A divided Costa Mesa City Council approved a new contract with a municipal employees union Tuesday night, saying its terms will better enable the city to attract and retain workers.
The contract, OKd on a 3-2 vote, will provide higher pay for the 236 members of the Costa Mesa City Employees Assn. while lowering the amount they pay toward their pensions.
The union represents non-public-safety employees.
“Residents and the business community demand services because we all pay taxes and we all expect our taxes to pay for improvements to our roads, to pay for maintaining our parks, to pay for safety and security in our neighborhoods and homes and our businesses,” Mayor Katrina Foley said. “So this contract, to me, is fiscally conservative but functional. It addresses these retention, recruitment issues head-on.”

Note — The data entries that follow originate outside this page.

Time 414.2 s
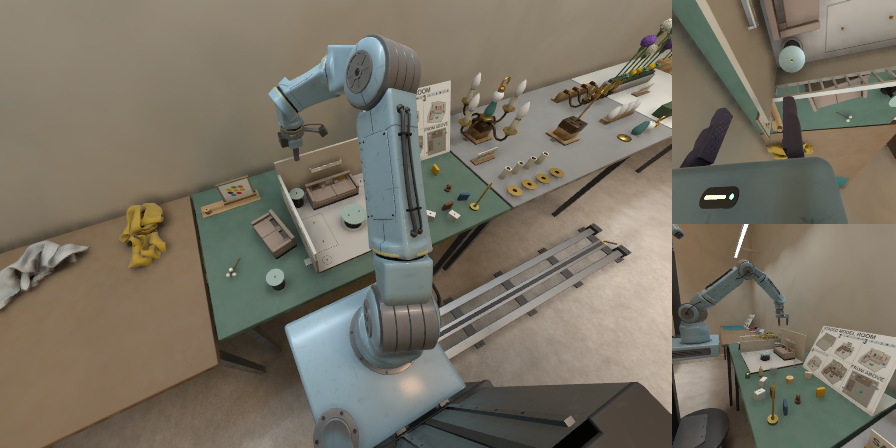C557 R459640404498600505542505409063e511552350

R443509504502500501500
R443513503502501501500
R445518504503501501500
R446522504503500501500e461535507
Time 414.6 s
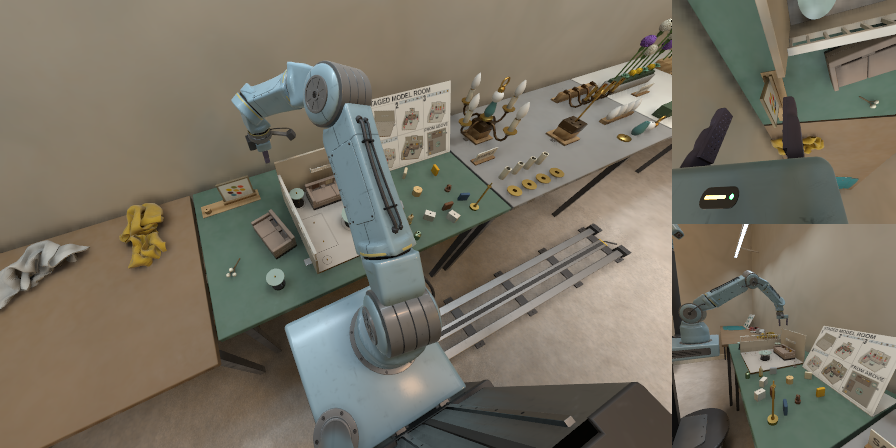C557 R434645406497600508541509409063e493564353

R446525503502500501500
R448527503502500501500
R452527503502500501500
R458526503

Council members Allan Mansoor and Jim Righeimer voted against the contract.
The deal will run through June 30, 2020. During that time, CMCEA members will receive steady pay increases — 2.5% in each of the first two years of the deal and 2.75% in the third and fourth years.
Currently, members pay about 17.04% of their salaries toward their pensions, but that number will decline to 12% by the third year of the new pact.
“We look forward to partnering with the council to begin the process of rebuilding the city workforce, remaking Costa Mesa into the highly regarded municipal employer it had historically been and providing superior services to the residents of Costa Mesa,” CMCEA President Robert Gonzalez said in a statement Wednesday.
Boosting pay and reducing retirement contributions will help the city offer more competitive compensation packages to attract talented employees and keep them around for the long haul, officials said.
Doing so has been a challenge in recent years. As of Tuesday, the city had 90 vacant positions, according to Assistant City Manager Tammy Letourneau.
“Every few weeks, one of our employees goes to Irvine, goes to Newport, goes to Laguna — it’s ongoing,” Mayor Pro Tem Sandy Genis said.
Those departures, she added, “basically has to do with people having to take care of their families and not being able to do it with what Costa Mesa is offering.”
Mansoor and Righeimer, though, raised concerns about the financial impact — pegged at $5.65 million more over the life of the agreement than the previous CMCEA contract, which expired in June.
The additional spending is troubling, they said, given budget forecasts discussed Tuesday that show the city could face growing annual budget deficits ranging from less than $50,000 in fiscal 2017-18 to almost $8.3 million in 2021-22.
They also questioned how the new CMCEA contract could affect the city’s unfunded pension liability, which stood at about $246 million in 2015.
A city staff report said the contract is not expected to affect that figure, as the outlined salary bumps fall within California Public Employees’ Retirement System assumptions regarding payroll increases.
That did little to assure Mansoor, though.
“CalPERS has been wrong many times,” he said.
Righeimer pointed out that the new deal eliminates a provision in CMCEA’s previous contract that required union members to pay 60% of any increases in the city’s mandated contributions to CalPERS.
Striking that component and reducing employee contributions could add up to long-term problems, he said.
Councilman John Stephens, though, described such requirements as “a confiscatory contribution.”
Starting in 2018, the California Public Employees’ Pension Reform Act stipulates that cities can’t require non-public-safety employees to contribute more than 8% of their pay toward their pensions. CMCEA members have agreed to pitch in at a higher rate.
“In my opinion, we’re the best city in Orange County, we’re the best city in the state of California,” Stephens said. “We should not have a recruitment and retention problem in the city of Costa Mesa.”
Spending a surplus
Though the city could see budget deficits in future years, council members Tuesday voted on how to spend a nearly $10.7-million surplus left over from fiscal 2015-16.
On a 4-1 vote — with Mansoor opposed — council members opted to apply about $1.2 million of the surplus to meet the city’s goal of having $55 million in reserve.
An additional $500,000 will go toward reducing pension debt, while $1.9 million will be used for improvements at local police and fire stations; a new trail system along Arlington Drive that will filter urban runoff; and protection, restoration and master plan implementation efforts at Fairview Park.